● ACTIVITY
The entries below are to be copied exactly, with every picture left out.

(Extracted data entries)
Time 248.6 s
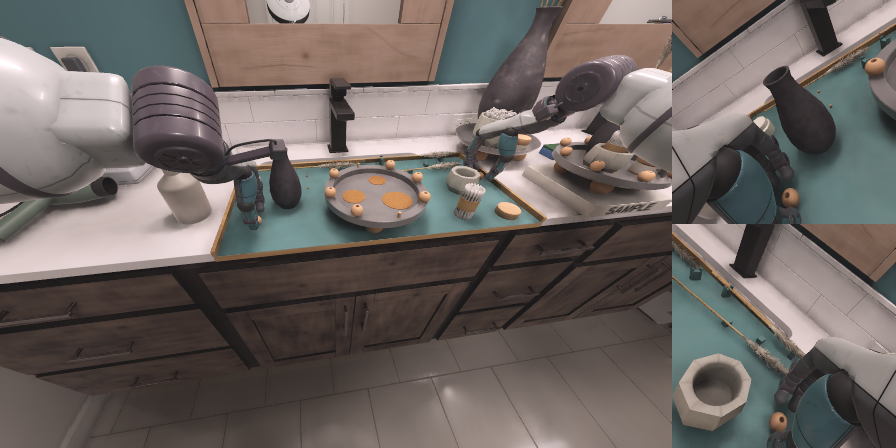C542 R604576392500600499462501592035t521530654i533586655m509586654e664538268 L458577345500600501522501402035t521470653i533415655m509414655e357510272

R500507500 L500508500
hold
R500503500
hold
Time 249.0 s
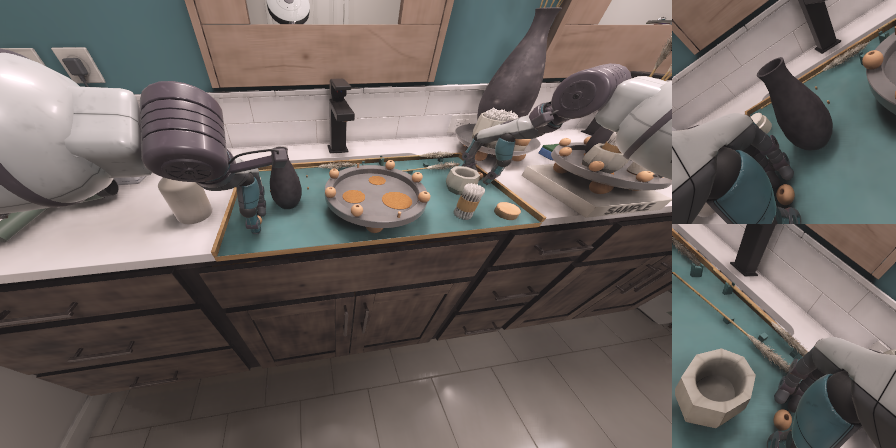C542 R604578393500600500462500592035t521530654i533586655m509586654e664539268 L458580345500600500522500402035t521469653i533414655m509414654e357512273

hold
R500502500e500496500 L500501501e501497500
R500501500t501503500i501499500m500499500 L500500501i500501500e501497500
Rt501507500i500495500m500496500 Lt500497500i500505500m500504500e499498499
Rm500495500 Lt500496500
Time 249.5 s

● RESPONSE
Time 248.6 s
C542 R604576392500600499462501592035t521530654i533586655m509586654e664538268 L458577345500600501522501402035t521470653i533415655m509414655e357510272

R500507500 L500508500
hold
R500503500
hold
Time 249.0 s
C542 R604578393500600500462500592035t521530654i533586655m509586654e664539268 L458580345500600500522500402035t521469653i533414655m509414654e357512273

hold
R500502500e500496500 L500501501e501497500
R500501500t501503500i501499500m500499500 L500500501i500501500e501497500
Rt501507500i500495500m500496500 Lt500497500i500505500m500504500e499498499
Rm500495500 Lt500496500
Time 249.5 s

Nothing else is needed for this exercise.